Yes, the pupils are huge and round, but that isn’t conclusive proof that the thing is a dog; the nose is pink and triangular, but that isn’t conclusive proof that the thing is a cat. The fur is depicted in a more dog-like way, but perhaps that’s just clumping from being wet; the ears are more pointed in a cat-like way, but there will be no pixel where the two arguers disagree about the ear, and all of their disagreements will be about what it means that the ears are more pointed than rounded.
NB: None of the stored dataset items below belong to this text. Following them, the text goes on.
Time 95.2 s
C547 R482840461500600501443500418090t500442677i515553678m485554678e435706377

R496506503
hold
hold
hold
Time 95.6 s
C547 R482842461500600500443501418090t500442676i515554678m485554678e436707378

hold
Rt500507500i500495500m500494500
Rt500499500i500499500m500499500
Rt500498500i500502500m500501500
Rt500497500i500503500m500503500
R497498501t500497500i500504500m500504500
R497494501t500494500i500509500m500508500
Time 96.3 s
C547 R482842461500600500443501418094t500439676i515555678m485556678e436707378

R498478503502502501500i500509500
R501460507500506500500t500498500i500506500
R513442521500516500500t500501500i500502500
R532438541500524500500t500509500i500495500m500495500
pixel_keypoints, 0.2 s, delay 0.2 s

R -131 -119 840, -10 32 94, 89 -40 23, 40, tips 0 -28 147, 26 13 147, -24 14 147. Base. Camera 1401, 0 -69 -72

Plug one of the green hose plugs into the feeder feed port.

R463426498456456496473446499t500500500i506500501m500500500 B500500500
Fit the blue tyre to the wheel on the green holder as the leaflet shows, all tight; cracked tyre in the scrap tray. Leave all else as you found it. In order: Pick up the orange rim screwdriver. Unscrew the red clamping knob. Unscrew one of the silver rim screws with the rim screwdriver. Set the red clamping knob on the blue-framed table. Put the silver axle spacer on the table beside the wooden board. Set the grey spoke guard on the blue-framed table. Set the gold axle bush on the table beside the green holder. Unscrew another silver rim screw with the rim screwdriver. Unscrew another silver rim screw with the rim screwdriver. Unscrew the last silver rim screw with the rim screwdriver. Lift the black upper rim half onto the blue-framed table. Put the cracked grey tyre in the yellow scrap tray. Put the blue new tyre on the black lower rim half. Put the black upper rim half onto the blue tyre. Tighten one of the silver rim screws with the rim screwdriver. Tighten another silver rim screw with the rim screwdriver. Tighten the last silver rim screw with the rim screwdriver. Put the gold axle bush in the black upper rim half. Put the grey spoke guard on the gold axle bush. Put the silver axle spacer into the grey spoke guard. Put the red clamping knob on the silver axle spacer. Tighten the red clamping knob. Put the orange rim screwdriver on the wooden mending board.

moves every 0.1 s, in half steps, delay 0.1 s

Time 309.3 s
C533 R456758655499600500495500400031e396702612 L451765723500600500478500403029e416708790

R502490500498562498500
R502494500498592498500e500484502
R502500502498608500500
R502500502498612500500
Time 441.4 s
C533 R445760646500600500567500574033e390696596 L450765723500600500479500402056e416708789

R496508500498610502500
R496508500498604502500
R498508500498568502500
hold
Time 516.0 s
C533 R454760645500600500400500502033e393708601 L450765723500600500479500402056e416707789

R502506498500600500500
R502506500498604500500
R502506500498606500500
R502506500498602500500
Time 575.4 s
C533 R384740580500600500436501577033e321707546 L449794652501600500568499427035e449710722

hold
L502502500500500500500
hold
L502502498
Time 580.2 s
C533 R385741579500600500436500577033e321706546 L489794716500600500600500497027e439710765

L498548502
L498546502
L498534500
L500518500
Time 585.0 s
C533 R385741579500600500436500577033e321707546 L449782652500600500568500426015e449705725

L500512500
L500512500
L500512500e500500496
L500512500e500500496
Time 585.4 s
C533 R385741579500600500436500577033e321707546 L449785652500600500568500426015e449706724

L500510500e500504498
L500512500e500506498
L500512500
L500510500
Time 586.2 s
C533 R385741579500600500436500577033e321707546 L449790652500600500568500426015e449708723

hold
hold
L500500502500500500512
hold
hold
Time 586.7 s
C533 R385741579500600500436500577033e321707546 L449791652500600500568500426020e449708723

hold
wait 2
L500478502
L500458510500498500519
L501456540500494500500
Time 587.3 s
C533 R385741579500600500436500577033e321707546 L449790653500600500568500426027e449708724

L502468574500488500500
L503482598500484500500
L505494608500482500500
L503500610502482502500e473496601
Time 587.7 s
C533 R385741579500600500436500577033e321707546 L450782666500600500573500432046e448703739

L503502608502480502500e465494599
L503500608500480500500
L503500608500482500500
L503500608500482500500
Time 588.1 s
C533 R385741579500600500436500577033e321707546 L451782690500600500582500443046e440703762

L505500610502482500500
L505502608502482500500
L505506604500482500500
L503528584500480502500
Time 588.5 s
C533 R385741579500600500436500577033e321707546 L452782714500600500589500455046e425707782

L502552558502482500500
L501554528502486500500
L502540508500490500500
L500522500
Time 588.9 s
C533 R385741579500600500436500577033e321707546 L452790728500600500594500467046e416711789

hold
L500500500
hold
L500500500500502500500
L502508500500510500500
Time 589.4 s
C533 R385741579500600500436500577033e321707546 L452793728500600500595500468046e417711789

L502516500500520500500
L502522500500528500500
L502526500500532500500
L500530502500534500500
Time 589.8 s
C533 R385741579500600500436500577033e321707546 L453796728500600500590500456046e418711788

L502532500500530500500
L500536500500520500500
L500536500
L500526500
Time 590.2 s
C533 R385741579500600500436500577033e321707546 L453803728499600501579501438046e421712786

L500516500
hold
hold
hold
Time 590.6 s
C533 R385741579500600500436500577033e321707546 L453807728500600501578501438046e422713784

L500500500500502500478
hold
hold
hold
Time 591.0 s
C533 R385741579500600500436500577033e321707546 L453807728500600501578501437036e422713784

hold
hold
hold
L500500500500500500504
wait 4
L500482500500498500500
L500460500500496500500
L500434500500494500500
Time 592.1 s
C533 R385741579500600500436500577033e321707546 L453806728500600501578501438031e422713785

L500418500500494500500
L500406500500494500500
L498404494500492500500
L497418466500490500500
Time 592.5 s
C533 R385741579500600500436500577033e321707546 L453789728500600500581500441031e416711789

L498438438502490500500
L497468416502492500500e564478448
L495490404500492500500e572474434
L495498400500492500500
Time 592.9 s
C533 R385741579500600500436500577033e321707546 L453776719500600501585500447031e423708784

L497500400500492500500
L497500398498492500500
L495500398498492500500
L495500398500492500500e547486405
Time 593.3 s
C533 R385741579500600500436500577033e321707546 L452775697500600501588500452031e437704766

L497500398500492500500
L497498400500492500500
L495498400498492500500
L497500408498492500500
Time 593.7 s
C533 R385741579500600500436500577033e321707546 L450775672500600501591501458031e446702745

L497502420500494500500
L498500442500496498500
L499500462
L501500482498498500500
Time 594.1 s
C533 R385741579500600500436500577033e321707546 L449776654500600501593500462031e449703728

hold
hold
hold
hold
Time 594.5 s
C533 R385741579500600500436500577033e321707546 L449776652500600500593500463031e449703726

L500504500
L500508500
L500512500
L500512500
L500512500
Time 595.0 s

I worry that much of the success of the debate game on toy examples relies on them being toy examples, and that genuine uncertainty (or ontological uncertainty, or ontological differences between the arguers and the judges) will seriously reduce the effectiveness of the procedure, which is unfortunate since that’s the primary place it’ll be useful!

---

Overall, I think I’m more optimistic about debate than I was before I played the debate game (I had read an earlier draft of the paper), and am excited to see what strategies perform well /​ what additional modifications make the game more challenging or easy. (To be clear, I expect that debate will play a small part in alignment, rather than being a central pillar, and think that training AIs to persuade humans is a dangerous road to travel down, but think that the adversarial framing of debate makes this somewhat safer and could likely have applications in many other subfields of alignment, like transparency.)